The writers of Blake’s Seven obviously believed they could improve on this lacklustre offering and came up with Duel, a title that at least subtly acknowledges the story’s origin. In this incarnation, the Liberator is recharging its batteries when it is attacked by a battlegroup of Federation pursuit ships, with the villainous Travis and his Mutoid pilot (exclusively female blood-sucking cyborgs that foreshadowed Star Trek’s Seven of Nine) in charge of the lead ship.

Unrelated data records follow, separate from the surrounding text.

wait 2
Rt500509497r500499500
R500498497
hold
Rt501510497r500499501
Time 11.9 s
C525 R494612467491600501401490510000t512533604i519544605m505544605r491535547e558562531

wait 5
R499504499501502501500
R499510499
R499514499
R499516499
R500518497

With escape impossible, Blake and co have no choice but to fight, but the battle is soon brought to a halt by a bunch of bare-breasted women on a nearby planet, who intend to show the combatants “the meaning of death”. Blake and Jenna are transported to the planet and ordered to fight Travis and his sexy sidekick to the death. The winners will be allowed to go free, the losers' ship will be destroyed, etc, etc.
Jenna is soon captured and tied up, and the Mutoid, who is feeling a little peckish, begins eying her up as her next meal. But Travis insists on keeping Jenna alive to act as bait for Blake. Needless to say the plan backfires when the Mutoid is forced to snack on local wildlife and finds it disagrees with her. Blake soon rescues Jenna, has Travis at his mercy, refuses to kill him and impresses the bare-breasted women, etc, etc.

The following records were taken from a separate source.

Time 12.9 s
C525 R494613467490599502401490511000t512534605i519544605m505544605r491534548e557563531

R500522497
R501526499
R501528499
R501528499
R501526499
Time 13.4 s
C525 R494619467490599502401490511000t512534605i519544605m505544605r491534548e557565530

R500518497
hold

That to the best of my knowledge was the last TV adaptation of Frederic Brown’s tale, and it is to this which I now turn.
Carson (who like most SF heroes of that era doesn't appear to have a first name) is the pilot of a small one-man scout ship on the outskirts of a huge battle fleet that is about engage a fleet of alien vessels. The aliens, known as the Outsiders have been involved with a number of skirmishes with Earth ships and colonies.
All of a sudden Carson finds himself naked in a small enclosed, circular area. His opponent is a red, tentacled sphere about three foot across, which he refers to as a Roller. A voice informs him that the stakes are rather higher than those that will one day be set for Kirk, Koenig and Blake – should he lose the entire human race will be destroyed. The story then develops into a battle between Carson and the Roller, but there is one major difference between Frederic Brown’s short story and all the TV adaptations it inspired.
At the climax of the story, Carson does kill his opponent.